State and Local Efforts to Declare Racism a Public Health Crisis

June 12, 2020

Overview

As the country reels from the death toll and economic fall-out of the COVID-19 pandemic, Americans must focus on addressing a more persistent and pernicious public health crisis – systemic racism and injustice. Systemic racism causes a higher COVID-19 death rate for people of color and prevents people of color from achieving their highest level of health. The killing of George Floyd by police in Minneapolis on Memorial Day is just the latest evidence of the urgent need for anti-racism actions to reverse years of systemic racism that threaten the health and lives of people of color in the United States. The link between systemic racism and poor health outcomes is clear: the racism built into America’s laws, institutions, and systems is designed to provide privileged groups with better access to the conditions needed to be healthy – healthy and stable housing, economic stability, access to affordable healthcare, clean air and water, high quality education, and healthy food – without providing that same access to people of color. And the outcomes are dire – Black people have lower life expectancy, educational attainment, income, and homeownership than White people across the life span.

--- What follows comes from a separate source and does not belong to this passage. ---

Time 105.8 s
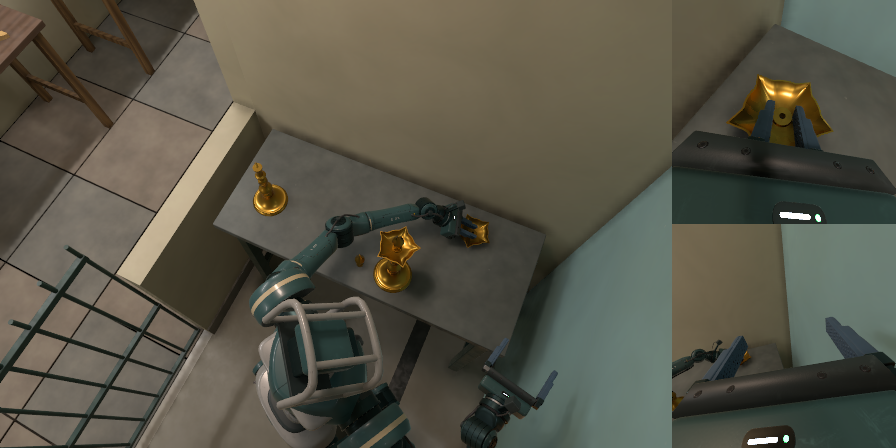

In the wake of George Floyd’s death Minneapolis City Councilwoman Andrea Jenkins sought an emergency declaration that racism is a public health issue. Other communities that recognize the important role of local government action to combat racism and its toll on public health are also formalizing their commitment to address systemic racism in local resolutions.  Generally, city and county resolutions that declare racism as a public health emergency both highlight the racial health disparities within the community and include a commitment to dismantle the systems that create the public health crisis, such as eliminating laws and policies that contribute to or institutionalize systemic racism (like in housing and education). The language of these resolutions, alone, cannot repair the health deficit American institutions have left for communities of color. However, these resolutions can jump start critical efforts to assess the barriers to health created by current laws.